At worst, DuVernay depicts Johnson and King as wary allies. In the film, Johnson agrees with King on the need for a Voting Rights Act, but he wants him to wait—Johnson has a Great Society to build—and warns that he doesn’t have the votes to push another civil rights bill on the heels of the 1964 Act, which outlawed discrimination in public accommodations. It’s not that King and Johnson are enemies—they both want to dismantle Jim Crow—as much as they have different responsibilities and priorities. In order to act, Johnson needs a push. And King gives it to him.
Now, there’s a case that even this is unfair to Johnson. While it’s true he didn’t want to introduce a voting rights bill so soon after the Civil Rights Act of 1964—he needed votes for his economic program, and he didn’t want to alienate Southern Democrats—it’s also true that, in late 1964, Johnson
told Attorney General Nicholas Katzenbach to write the “the goddamndest, toughest voting rights act you can devise.” This draft was written with help from Senate Majority Leader Mike Mansfield and Senate Minority Leader Everett Dirksen, and was the basis for the bill the leaders introduced in March 1965. The Johnson of
Selma, in other words, is much more reluctant than the Johnson of reality.
This is most clear in the scenes with Hoover (played by Dylan Baker), where Johnson allows the FBI director to harass King’s family with evidence of his infidelity. This is a far cry from real life. Yes, Johnson knew the contents of the FBI’s file on King, but there’s no evidence he conspired to smear him. That was a Hoover project, with no connection to Selma or the Voting Rights Act. Johnson may have been frustrated, but he wasn’t stupid, and attacking King would have only radicalized the movement, pushing it closer to its more militant activists. As much as King needed Johnson, Johnson needed King.

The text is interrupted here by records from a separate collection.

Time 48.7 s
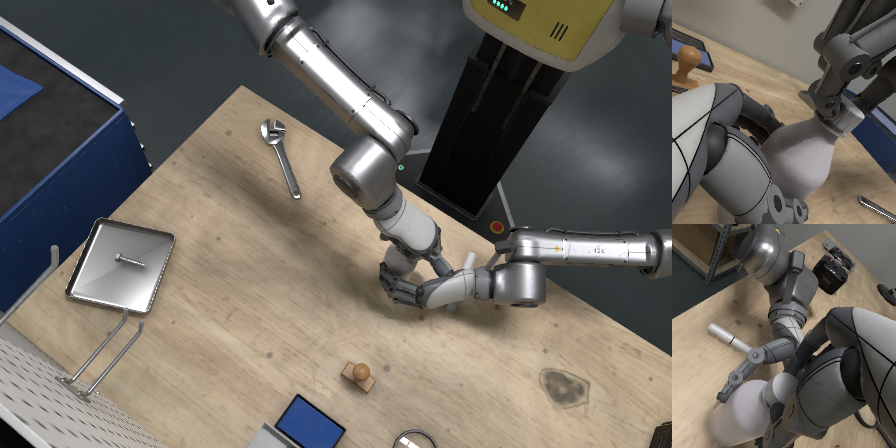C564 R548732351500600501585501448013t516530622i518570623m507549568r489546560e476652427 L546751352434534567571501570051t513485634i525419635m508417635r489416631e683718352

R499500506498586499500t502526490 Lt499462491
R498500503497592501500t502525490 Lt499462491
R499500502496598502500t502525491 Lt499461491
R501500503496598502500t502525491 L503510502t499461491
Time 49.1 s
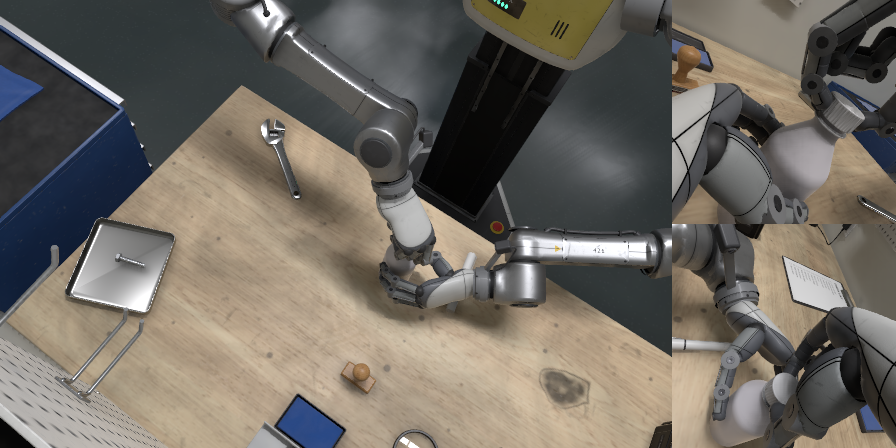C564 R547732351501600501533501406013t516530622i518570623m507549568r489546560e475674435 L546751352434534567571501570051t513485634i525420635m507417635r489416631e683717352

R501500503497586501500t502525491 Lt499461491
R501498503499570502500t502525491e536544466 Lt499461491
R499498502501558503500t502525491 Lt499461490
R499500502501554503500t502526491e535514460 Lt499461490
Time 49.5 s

Which brings us back to our original question, arguably the only one you should ask of a movie that fictionalizes historical events: Why did the director make these choices? What is DuVernay trying to tell us when she makes Johnson more reluctant than he was, or when she shifts the timeline to give him a role in the FBI’s smear tapes? It’s possible these choices reflect ignorance, but I don’t think that’s right—
Selma gets so much
right about the period that it’s hard to believe DuVernay just didn’t know. It’s also possible they reflect malice, but again, Johnson isn’t the villain of the film—that distinction goes to Tim Roth’s (delightful) George Wallace, who doesn’t care that he’s on the “wrong side of history.”

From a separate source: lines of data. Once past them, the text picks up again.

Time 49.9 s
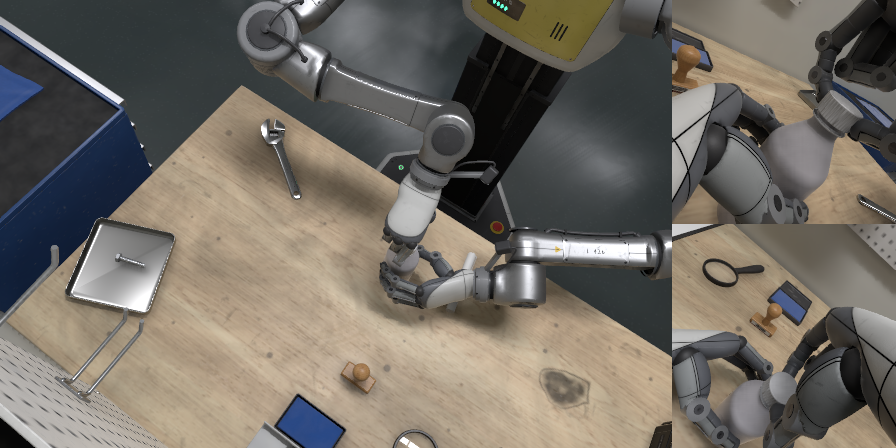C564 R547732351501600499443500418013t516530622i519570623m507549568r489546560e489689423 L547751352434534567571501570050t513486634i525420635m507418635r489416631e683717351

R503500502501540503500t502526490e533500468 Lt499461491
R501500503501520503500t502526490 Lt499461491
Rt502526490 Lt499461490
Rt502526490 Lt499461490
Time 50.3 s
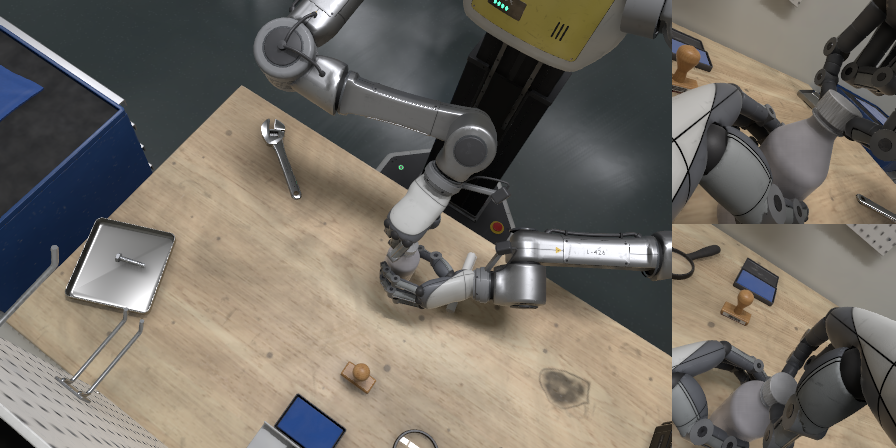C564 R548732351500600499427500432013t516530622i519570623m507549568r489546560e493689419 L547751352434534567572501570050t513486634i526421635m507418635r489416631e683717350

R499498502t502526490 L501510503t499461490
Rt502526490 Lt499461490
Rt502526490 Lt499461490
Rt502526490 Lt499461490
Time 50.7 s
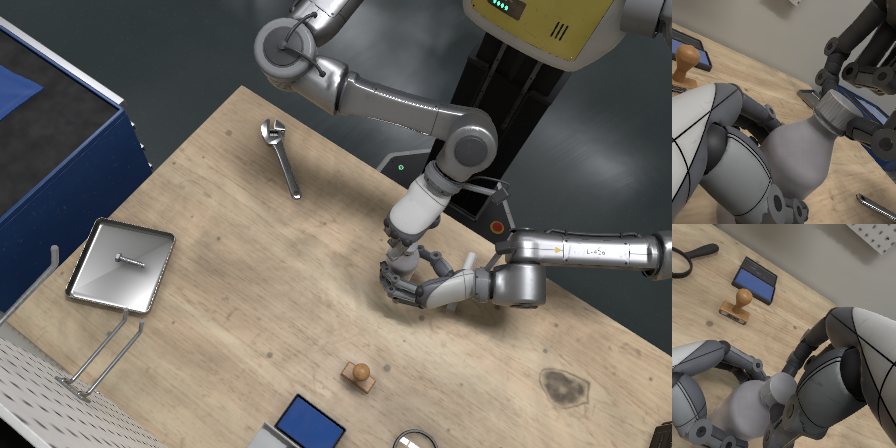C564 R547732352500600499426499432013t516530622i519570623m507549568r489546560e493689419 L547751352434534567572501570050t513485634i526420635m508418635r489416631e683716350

If you need a clue, look at the people portrayed in the movie. If you don’t count Martin Sheen, who plays federal Judge Frank Minis Johnson Jr., Johnson and Wallace are the only politicians. Almost everyone else is an activist or an ordinary citizen: Carmen Ejogo’s Coretta Scott King, Lorraine Toussaint’s Amelia Boynton, Wendell Pierce’s Hosea Williams, Keith Stanfield’s Jimmie Lee Jackson, Stephan James’ John Lewis, Jeremy Strong’s James Reeb, André Holland’s Andrew Young, and many, many others.

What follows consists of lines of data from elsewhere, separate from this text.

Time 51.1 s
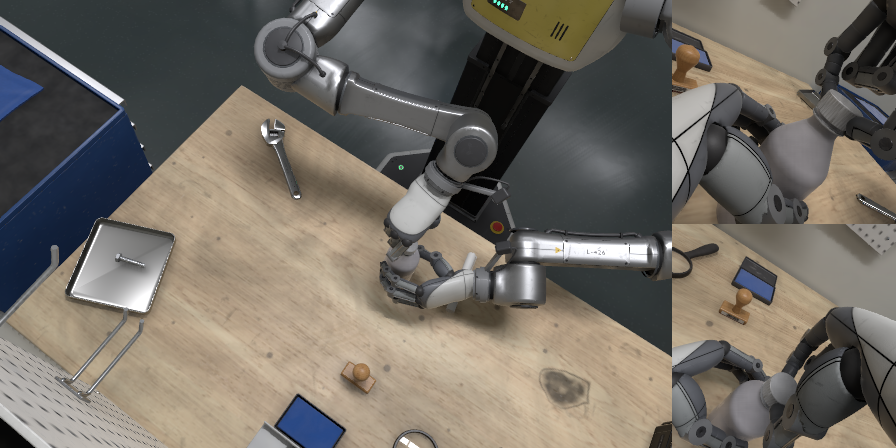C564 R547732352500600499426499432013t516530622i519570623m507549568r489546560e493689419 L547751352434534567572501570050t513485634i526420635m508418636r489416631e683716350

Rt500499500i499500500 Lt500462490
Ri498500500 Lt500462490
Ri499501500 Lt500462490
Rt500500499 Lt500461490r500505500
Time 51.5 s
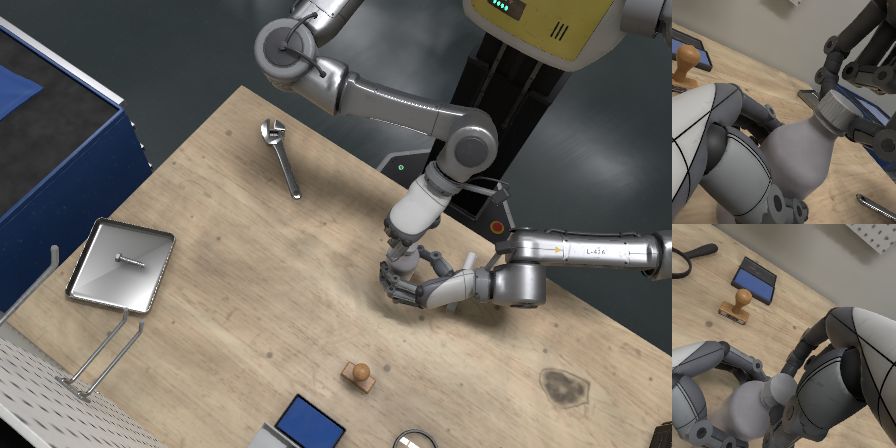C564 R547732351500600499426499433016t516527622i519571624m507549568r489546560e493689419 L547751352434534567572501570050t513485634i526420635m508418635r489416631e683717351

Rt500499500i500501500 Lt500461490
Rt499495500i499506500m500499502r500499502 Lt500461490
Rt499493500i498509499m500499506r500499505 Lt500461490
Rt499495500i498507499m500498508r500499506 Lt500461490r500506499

Selma, simply put, is about the men and women who fought to put voting rights on the national agenda, and it engages history from their perspective. By hardening Johnson—and making him a larger roadblock than he was—DuVernay emphasizes the grass roots of the movement and the particular struggles of King and his allies. In the long argument of who matters most—activists or politicians—DuVernay falls on the side of the former, showing how citizens can expand the realm of the possible and give politicians the push—and the room—they need to act.